Martha looked back at the burning city. Her father told her so many times, "They will never bomb Dresden. There is nothing here to bomb -- the war will soon be over, Martha -- and everything will be as it was before.”

If Martha had not been to the Lutheran Cemetery on Kaiser-Strasse she would be dead by now. She knew that; yet the full realization that her family must have perished in the flames of this holocaust had not yet set in.

"But everything will be as it was before." She said to herself. "I will put these flowers on my brother's grave. I will go home again and we will have tea -- and Mama will ask me -- what did they teach you at school today, Martha?"

.... and then she remembered it was Valentine's day, and there would be a love card from Werner waiting for her. But then she remembered the bombing began before the mailman came.
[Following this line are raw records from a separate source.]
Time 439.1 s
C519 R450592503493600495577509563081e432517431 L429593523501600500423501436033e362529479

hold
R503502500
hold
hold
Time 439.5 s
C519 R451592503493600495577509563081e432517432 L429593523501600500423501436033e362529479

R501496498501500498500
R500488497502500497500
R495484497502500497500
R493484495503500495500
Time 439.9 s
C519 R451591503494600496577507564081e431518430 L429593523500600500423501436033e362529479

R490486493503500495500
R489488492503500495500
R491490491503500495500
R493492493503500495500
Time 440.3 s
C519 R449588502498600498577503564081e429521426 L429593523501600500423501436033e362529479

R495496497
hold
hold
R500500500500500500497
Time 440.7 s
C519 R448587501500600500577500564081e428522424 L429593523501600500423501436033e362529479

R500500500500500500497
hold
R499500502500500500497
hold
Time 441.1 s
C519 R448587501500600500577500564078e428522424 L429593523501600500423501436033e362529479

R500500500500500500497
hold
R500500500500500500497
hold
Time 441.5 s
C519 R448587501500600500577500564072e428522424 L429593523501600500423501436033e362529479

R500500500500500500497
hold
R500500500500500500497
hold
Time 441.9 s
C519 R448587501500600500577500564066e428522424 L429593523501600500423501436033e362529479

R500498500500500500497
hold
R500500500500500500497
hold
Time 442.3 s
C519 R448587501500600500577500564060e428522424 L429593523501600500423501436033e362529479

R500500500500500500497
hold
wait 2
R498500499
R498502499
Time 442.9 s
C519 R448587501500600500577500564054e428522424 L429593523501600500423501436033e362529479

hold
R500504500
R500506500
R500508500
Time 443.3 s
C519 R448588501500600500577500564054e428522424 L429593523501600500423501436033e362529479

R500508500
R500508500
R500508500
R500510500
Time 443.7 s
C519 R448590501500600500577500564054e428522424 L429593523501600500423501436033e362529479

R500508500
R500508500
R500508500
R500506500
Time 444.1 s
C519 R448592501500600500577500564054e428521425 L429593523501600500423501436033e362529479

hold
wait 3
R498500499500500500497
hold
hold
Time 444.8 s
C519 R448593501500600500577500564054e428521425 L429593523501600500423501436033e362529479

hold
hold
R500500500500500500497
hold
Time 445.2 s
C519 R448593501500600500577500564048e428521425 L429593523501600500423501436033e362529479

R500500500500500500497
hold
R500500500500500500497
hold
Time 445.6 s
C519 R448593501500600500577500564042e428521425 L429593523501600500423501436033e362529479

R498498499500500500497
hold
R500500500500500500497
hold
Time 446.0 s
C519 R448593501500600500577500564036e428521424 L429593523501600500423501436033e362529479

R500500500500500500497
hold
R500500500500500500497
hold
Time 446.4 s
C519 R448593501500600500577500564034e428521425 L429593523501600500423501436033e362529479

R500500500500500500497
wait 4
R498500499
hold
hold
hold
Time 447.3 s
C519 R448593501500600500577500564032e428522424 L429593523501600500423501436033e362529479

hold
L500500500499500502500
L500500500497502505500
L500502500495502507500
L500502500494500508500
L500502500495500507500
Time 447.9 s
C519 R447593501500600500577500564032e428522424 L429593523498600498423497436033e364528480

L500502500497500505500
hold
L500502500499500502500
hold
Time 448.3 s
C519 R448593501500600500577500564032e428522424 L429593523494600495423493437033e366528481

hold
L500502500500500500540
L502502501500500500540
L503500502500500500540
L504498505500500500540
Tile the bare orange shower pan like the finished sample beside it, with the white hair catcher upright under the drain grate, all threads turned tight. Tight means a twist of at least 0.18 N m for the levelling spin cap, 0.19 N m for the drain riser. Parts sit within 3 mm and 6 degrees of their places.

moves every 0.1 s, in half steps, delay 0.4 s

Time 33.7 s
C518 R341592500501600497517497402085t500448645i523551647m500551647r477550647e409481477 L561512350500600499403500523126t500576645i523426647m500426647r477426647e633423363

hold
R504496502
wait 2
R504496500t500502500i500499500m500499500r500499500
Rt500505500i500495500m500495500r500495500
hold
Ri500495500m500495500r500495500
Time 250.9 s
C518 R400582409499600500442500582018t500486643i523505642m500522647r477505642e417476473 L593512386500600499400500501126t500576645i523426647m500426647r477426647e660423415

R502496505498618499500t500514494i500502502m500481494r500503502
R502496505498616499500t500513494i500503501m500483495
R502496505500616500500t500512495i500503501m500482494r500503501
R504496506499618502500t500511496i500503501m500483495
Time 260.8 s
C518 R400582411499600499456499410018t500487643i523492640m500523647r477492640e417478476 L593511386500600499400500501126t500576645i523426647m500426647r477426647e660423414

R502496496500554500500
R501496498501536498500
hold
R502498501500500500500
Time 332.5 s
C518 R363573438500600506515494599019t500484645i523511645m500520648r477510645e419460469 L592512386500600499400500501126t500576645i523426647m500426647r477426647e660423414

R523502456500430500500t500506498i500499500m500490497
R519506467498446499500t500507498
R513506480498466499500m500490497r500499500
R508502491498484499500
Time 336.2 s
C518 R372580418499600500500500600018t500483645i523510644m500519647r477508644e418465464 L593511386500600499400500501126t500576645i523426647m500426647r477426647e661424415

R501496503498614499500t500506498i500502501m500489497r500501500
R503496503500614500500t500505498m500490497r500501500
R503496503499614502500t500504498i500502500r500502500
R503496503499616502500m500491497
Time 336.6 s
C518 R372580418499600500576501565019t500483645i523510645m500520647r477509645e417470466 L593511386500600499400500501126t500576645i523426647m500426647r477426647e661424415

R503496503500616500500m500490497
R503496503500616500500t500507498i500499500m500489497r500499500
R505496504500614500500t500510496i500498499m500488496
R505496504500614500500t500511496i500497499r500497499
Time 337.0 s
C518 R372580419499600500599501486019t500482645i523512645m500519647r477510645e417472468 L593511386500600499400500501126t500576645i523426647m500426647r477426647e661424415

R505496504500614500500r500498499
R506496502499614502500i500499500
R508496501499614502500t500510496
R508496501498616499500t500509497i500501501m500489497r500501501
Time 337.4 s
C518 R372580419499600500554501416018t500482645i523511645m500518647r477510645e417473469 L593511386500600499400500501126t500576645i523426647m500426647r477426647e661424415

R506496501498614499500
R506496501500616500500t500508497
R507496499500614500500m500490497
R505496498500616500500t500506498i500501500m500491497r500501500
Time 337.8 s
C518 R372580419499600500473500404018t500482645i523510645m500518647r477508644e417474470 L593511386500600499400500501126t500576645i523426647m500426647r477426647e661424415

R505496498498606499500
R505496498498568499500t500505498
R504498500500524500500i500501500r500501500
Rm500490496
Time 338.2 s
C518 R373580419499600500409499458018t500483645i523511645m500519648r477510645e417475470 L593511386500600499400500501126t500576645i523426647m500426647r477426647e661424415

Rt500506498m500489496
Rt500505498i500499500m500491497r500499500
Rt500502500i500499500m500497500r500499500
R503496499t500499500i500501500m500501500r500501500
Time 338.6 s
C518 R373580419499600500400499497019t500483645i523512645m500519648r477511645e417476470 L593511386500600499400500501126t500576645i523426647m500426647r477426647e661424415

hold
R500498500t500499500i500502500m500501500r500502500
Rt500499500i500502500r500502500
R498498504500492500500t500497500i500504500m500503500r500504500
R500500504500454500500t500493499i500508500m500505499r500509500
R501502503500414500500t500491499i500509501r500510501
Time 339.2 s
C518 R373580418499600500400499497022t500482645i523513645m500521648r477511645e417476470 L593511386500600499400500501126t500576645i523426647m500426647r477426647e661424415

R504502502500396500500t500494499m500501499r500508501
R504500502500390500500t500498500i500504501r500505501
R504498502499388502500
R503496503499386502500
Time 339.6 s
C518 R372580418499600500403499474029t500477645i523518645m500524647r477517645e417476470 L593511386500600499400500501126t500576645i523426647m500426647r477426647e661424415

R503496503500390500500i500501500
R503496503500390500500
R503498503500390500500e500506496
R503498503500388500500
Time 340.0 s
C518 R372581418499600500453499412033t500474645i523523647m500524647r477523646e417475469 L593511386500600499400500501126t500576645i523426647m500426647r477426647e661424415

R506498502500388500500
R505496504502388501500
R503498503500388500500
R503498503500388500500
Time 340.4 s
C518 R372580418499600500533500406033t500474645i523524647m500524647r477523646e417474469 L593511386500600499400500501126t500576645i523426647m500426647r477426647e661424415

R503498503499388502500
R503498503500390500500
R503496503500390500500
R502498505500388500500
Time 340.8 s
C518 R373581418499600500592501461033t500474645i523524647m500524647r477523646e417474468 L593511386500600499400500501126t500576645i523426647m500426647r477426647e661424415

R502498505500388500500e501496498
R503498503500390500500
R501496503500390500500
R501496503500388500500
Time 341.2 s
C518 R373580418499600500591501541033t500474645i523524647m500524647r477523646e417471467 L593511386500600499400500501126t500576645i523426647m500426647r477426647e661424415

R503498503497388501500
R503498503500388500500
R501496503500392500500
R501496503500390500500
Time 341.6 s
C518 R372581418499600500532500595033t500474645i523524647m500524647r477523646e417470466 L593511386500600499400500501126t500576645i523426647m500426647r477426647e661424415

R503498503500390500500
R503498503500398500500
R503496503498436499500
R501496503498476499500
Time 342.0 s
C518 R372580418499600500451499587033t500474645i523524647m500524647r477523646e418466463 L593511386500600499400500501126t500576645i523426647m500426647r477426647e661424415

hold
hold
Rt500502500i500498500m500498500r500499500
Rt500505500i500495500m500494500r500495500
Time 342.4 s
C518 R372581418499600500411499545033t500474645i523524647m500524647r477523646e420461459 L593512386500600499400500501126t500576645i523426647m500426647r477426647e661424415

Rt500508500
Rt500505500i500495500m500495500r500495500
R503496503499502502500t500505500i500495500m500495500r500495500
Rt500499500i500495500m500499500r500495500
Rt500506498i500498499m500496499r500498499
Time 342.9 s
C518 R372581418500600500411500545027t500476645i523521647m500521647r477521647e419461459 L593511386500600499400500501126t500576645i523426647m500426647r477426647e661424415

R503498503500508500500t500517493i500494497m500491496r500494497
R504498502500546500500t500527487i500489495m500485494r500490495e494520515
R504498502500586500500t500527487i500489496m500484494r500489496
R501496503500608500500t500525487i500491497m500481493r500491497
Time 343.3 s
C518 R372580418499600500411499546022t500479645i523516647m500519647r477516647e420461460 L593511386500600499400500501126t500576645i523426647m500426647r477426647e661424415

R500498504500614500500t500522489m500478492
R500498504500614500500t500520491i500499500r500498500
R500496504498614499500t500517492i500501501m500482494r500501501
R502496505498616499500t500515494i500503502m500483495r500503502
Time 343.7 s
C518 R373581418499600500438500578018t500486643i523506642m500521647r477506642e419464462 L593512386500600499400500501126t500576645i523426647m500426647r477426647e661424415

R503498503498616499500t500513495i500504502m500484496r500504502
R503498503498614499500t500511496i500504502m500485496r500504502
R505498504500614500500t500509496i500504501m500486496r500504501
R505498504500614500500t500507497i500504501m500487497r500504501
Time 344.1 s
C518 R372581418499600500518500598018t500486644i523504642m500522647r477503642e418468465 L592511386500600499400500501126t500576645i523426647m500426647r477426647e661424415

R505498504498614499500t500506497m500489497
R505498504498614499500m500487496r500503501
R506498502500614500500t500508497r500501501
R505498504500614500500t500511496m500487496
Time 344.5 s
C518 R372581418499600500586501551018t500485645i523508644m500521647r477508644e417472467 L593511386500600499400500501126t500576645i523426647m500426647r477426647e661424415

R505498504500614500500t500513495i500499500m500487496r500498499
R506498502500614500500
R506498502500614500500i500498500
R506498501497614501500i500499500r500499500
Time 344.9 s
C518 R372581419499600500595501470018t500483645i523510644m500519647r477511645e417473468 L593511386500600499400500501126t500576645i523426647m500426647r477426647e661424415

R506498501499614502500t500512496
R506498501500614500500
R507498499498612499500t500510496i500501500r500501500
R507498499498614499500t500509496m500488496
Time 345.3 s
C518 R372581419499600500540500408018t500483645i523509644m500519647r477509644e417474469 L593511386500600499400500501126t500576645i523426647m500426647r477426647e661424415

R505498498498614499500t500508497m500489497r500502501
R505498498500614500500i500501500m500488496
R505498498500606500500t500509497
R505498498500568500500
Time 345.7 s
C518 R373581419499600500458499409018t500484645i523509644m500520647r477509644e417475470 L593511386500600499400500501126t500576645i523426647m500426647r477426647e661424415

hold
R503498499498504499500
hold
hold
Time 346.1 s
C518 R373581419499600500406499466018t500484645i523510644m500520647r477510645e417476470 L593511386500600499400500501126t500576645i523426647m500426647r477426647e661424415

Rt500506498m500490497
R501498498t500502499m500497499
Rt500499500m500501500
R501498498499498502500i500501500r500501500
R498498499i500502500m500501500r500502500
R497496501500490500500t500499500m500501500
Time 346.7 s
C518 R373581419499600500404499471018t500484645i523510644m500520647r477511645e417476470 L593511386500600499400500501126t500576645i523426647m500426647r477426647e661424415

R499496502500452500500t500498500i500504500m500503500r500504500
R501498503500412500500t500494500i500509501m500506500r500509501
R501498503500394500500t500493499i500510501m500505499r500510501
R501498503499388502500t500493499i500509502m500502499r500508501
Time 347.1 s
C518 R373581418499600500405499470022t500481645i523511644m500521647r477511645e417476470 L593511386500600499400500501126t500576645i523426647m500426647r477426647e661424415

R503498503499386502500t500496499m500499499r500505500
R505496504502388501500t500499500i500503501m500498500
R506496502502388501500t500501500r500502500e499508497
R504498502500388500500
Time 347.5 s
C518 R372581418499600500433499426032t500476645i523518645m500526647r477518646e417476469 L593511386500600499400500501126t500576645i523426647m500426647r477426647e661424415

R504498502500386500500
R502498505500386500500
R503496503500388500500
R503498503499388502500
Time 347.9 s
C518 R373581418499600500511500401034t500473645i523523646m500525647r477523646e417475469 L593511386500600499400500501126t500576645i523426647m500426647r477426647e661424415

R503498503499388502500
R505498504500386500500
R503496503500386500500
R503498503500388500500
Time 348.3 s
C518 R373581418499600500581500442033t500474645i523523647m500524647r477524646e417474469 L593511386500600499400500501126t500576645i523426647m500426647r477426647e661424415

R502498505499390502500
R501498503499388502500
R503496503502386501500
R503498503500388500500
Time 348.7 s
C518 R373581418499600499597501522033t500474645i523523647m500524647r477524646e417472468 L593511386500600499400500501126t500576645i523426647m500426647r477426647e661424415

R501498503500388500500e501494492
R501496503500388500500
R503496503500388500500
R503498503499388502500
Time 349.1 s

There was such a wind feeding the flames -- everything was sucked into them. She could see people fighting to stay on their feet, hanging on door frames, to trees, anything to stay out of the flames. "If I had not been here ..." she said. But even here everything had changed. The grave-stones were toppled and the monuments that guided her to her brother's grave were gone. She could not find it, the stones were scattered and the grass was scorched. She could not find her way.

She saw a woman, an old woman in black, sitting on a stone holding a bouquet of cut flowers in one hand and a rosary in the other. She looked up at Martha and asked her what time it was. "I am waiting for the funeral to arrive." She said. "They were supposed to be here at eleven o'clock. They are late. Do they think I can wait all day?"

The woman stood up and walked to the entrance gate and looked left and right. Martha saw her skirts billow about her. Her flowers were ripped away; she looked back at Martha and took two or three stumbling steps, and was suddenly swept off her feet in the direction of the flames.

Martha felt as though she might be the last person alive in the world. "What will I do when the flames die down? Will someone come to get me? Will someone take me home?"

She looked back again at the burning city. "There is nothing here to bomb." Father said.